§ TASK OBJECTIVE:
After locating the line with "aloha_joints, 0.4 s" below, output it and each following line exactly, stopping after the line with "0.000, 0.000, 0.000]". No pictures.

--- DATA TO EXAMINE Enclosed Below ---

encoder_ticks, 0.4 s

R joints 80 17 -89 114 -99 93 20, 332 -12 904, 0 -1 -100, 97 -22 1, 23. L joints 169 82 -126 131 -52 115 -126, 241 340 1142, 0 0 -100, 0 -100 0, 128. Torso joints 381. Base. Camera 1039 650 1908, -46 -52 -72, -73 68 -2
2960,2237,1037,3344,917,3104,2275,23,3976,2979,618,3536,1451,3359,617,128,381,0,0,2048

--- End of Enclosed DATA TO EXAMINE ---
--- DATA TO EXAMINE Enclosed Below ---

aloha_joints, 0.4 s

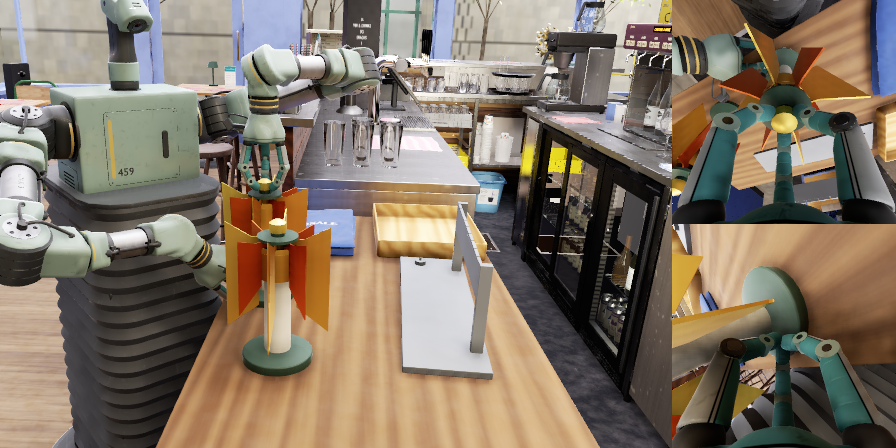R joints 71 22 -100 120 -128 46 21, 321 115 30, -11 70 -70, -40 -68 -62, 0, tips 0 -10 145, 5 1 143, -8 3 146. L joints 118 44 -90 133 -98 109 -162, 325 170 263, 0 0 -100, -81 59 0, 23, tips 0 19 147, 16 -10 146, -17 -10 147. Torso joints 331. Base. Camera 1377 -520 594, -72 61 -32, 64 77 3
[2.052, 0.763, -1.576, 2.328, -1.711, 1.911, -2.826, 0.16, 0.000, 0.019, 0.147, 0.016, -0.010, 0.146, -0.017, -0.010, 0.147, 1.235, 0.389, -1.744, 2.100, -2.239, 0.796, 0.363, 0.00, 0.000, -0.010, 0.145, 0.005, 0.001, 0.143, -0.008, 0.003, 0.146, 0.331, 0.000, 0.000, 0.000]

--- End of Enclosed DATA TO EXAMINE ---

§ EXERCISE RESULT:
aloha_joints, 0.4 s

R joints 71 22 -100 120 -128 46 21, 321 115 30, -11 70 -70, -40 -68 -62, 0, tips 0 -10 145, 5 1 143, -8 3 146. L joints 118 44 -90 133 -98 109 -162, 325 170 263, 0 0 -100, -81 59 0, 23, tips 0 19 147, 16 -10 146, -17 -10 147. Torso joints 331. Base. Camera 1377 -520 594, -72 61 -32, 64 77 3
[2.052, 0.763, -1.576, 2.328, -1.711, 1.911, -2.826, 0.16, 0.000, 0.019, 0.147, 0.016, -0.010, 0.146, -0.017, -0.010, 0.147, 1.235, 0.389, -1.744, 2.100, -2.239, 0.796, 0.363, 0.00, 0.000, -0.010, 0.145, 0.005, 0.001, 0.143, -0.008, 0.003, 0.146, 0.331, 0.000, 0.000, 0.000]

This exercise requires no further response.